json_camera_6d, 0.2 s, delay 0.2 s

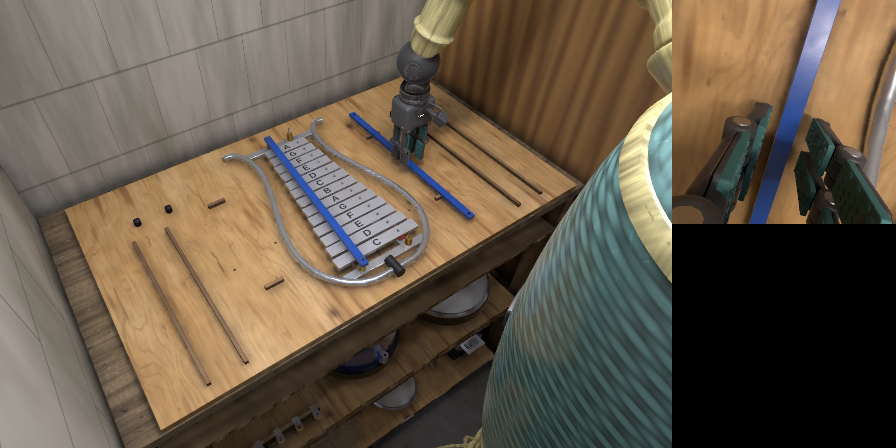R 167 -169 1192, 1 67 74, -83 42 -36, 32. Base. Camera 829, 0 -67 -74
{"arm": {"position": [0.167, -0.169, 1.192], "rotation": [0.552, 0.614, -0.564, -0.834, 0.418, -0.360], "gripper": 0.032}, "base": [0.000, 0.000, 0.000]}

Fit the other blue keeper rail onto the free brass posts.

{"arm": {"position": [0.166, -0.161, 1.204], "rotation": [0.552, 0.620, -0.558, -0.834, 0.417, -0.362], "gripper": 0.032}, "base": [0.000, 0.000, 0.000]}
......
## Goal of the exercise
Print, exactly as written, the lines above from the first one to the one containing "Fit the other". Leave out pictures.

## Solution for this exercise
json_camera_6d, 0.2 s, delay 0.2 s

R 167 -169 1192, 1 67 74, -83 42 -36, 32. Base. Camera 829, 0 -67 -74
{"arm": {"position": [0.167, -0.169, 1.192], "rotation": [0.552, 0.614, -0.564, -0.834, 0.418, -0.360], "gripper": 0.032}, "base": [0.000, 0.000, 0.000]}

Fit the other blue keeper rail onto the free brass posts.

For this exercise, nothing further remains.